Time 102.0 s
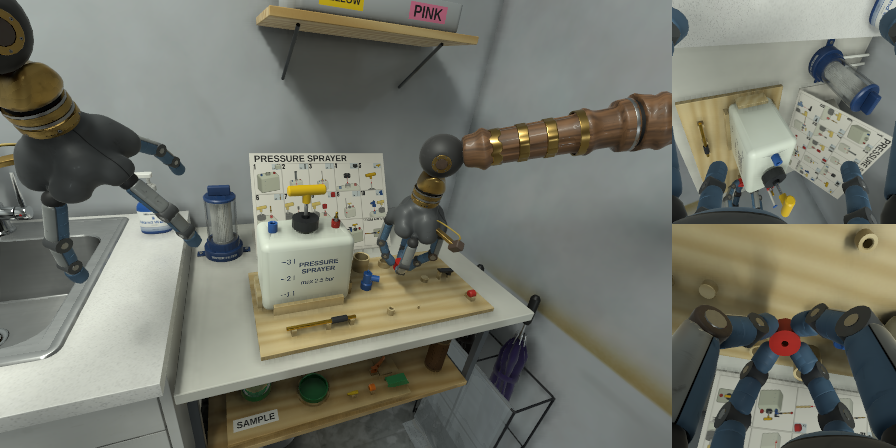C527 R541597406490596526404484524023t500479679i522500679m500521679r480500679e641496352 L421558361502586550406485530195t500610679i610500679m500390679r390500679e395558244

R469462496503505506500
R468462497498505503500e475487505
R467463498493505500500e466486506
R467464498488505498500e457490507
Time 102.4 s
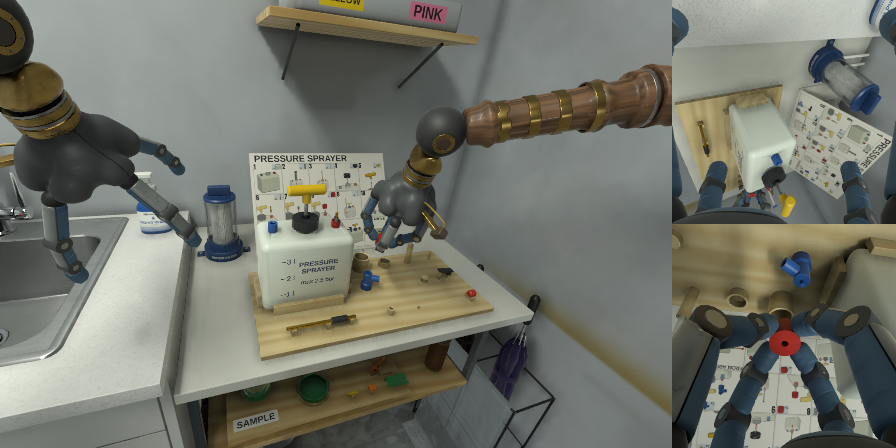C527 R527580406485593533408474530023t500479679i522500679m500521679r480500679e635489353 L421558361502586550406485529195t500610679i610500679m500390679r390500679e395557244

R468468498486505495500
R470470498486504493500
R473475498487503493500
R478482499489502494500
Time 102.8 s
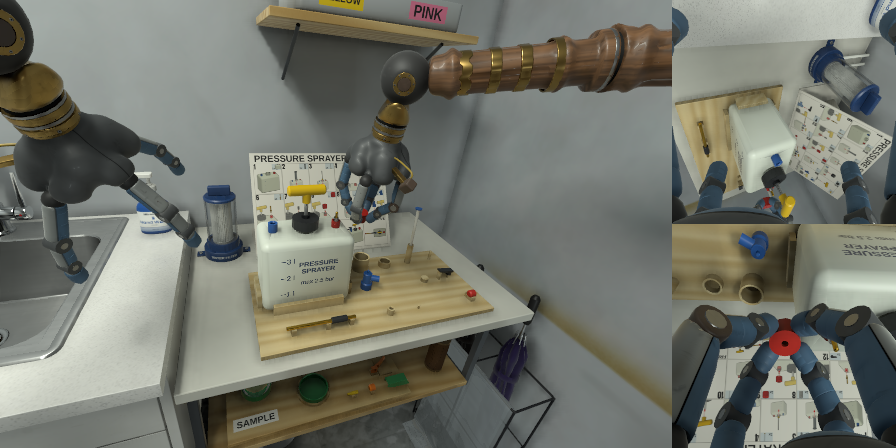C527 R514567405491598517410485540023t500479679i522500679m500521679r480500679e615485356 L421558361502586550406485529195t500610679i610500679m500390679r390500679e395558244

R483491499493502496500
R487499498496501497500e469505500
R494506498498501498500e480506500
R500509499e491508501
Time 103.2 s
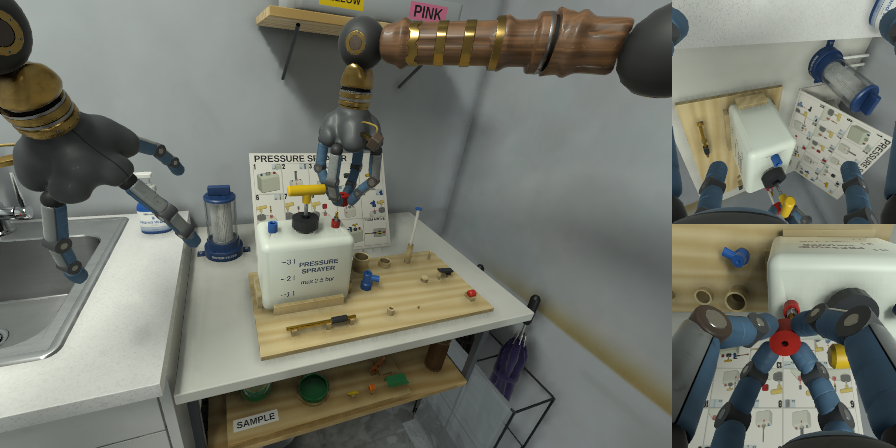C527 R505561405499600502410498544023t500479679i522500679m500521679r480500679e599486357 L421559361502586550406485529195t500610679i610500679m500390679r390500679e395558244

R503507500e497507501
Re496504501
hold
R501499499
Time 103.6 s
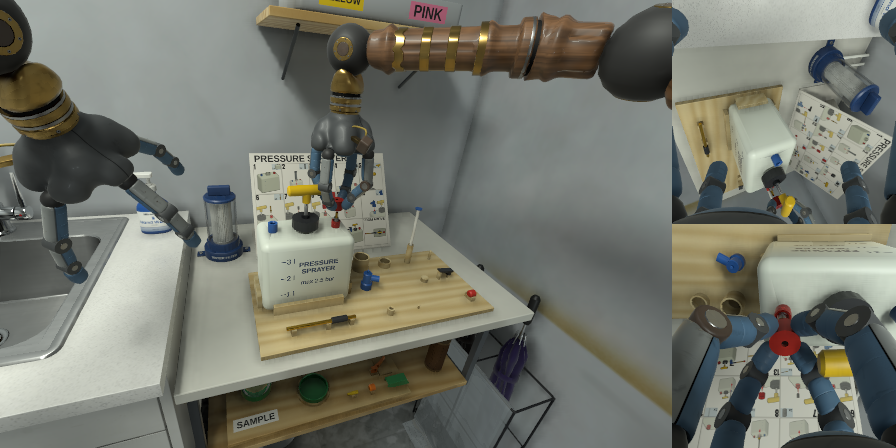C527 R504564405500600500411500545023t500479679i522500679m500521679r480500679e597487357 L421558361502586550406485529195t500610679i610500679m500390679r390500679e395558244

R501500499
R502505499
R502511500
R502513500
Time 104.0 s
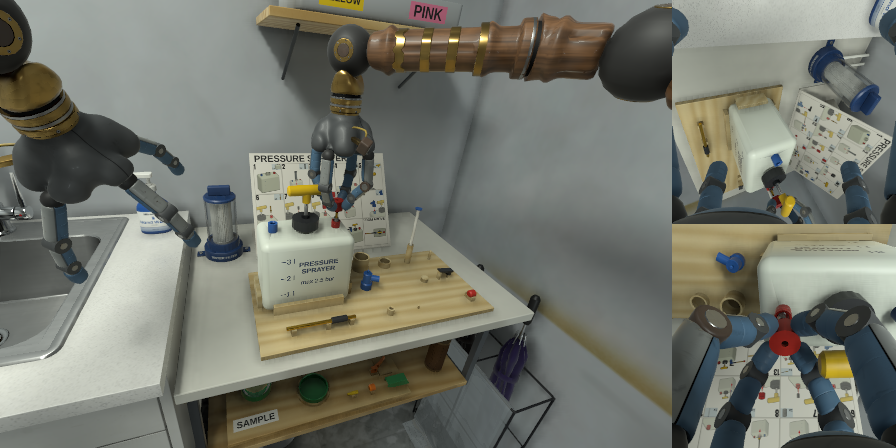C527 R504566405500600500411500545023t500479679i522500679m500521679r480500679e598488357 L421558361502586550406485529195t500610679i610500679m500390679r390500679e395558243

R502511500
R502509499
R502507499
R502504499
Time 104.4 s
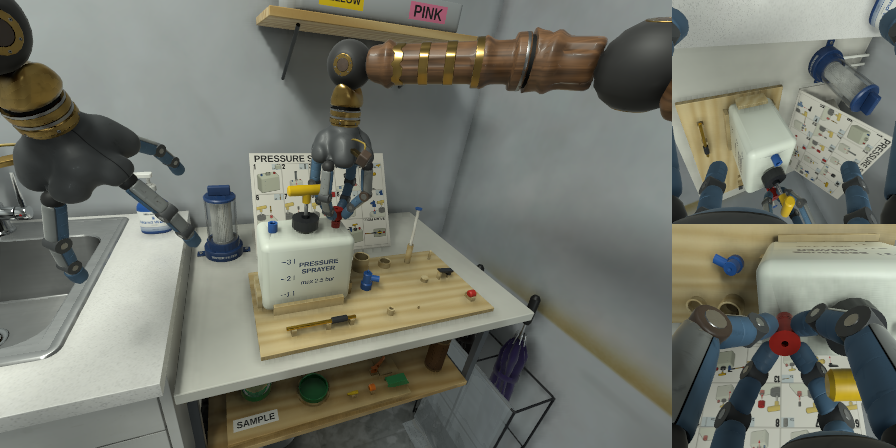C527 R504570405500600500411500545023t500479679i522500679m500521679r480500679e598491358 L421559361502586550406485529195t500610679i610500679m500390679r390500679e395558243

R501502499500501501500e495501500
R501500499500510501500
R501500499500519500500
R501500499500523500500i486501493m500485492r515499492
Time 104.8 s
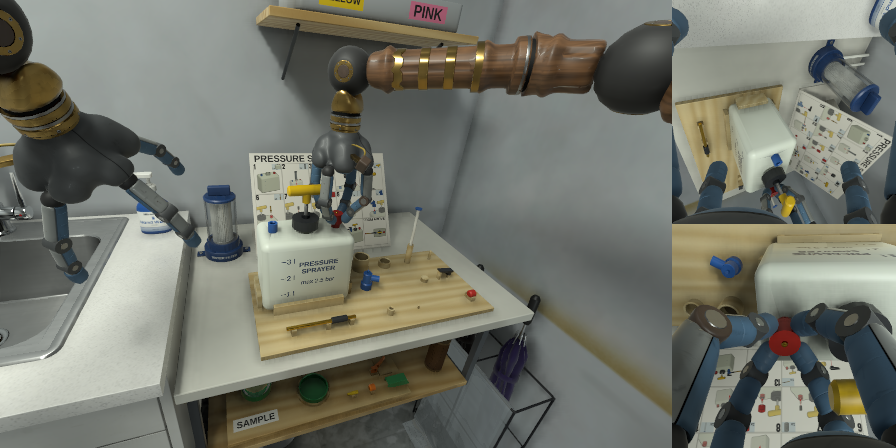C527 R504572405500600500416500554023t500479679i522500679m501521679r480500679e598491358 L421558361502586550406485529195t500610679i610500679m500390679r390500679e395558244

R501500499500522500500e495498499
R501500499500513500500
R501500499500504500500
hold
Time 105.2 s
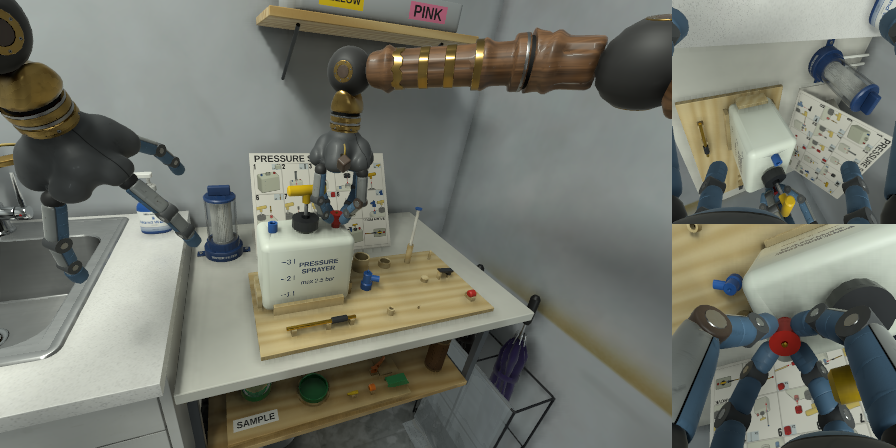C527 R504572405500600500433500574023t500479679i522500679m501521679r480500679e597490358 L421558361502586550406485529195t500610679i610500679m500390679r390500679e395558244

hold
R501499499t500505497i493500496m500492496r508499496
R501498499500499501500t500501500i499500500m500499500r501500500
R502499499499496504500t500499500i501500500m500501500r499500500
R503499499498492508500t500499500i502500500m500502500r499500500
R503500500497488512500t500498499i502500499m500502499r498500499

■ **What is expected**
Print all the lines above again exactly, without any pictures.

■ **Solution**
Time 102.0 s
C527 R541597406490596526404484524023t500479679i522500679m500521679r480500679e641496352 L421558361502586550406485530195t500610679i610500679m500390679r390500679e395558244

R469462496503505506500
R468462497498505503500e475487505
R467463498493505500500e466486506
R467464498488505498500e457490507
Time 102.4 s
C527 R527580406485593533408474530023t500479679i522500679m500521679r480500679e635489353 L421558361502586550406485529195t500610679i610500679m500390679r390500679e395557244

R468468498486505495500
R470470498486504493500
R473475498487503493500
R478482499489502494500
Time 102.8 s
C527 R514567405491598517410485540023t500479679i522500679m500521679r480500679e615485356 L421558361502586550406485529195t500610679i610500679m500390679r390500679e395558244

R483491499493502496500
R487499498496501497500e469505500
R494506498498501498500e480506500
R500509499e491508501
Time 103.2 s
C527 R505561405499600502410498544023t500479679i522500679m500521679r480500679e599486357 L421559361502586550406485529195t500610679i610500679m500390679r390500679e395558244

R503507500e497507501
Re496504501
hold
R501499499
Time 103.6 s
C527 R504564405500600500411500545023t500479679i522500679m500521679r480500679e597487357 L421558361502586550406485529195t500610679i610500679m500390679r390500679e395558244

R501500499
R502505499
R502511500
R502513500
Time 104.0 s
C527 R504566405500600500411500545023t500479679i522500679m500521679r480500679e598488357 L421558361502586550406485529195t500610679i610500679m500390679r390500679e395558243

R502511500
R502509499
R502507499
R502504499
Time 104.4 s
C527 R504570405500600500411500545023t500479679i522500679m500521679r480500679e598491358 L421559361502586550406485529195t500610679i610500679m500390679r390500679e395558243

R501502499500501501500e495501500
R501500499500510501500
R501500499500519500500
R501500499500523500500i486501493m500485492r515499492
Time 104.8 s
C527 R504572405500600500416500554023t500479679i522500679m501521679r480500679e598491358 L421558361502586550406485529195t500610679i610500679m500390679r390500679e395558244

R501500499500522500500e495498499
R501500499500513500500
R501500499500504500500
hold
Time 105.2 s
C527 R504572405500600500433500574023t500479679i522500679m501521679r480500679e597490358 L421558361502586550406485529195t500610679i610500679m500390679r390500679e395558244

hold
R501499499t500505497i493500496m500492496r508499496
R501498499500499501500t500501500i499500500m500499500r501500500
R502499499499496504500t500499500i501500500m500501500r499500500
R503499499498492508500t500499500i502500500m500502500r499500500
R503500500497488512500t500498499i502500499m500502499r498500499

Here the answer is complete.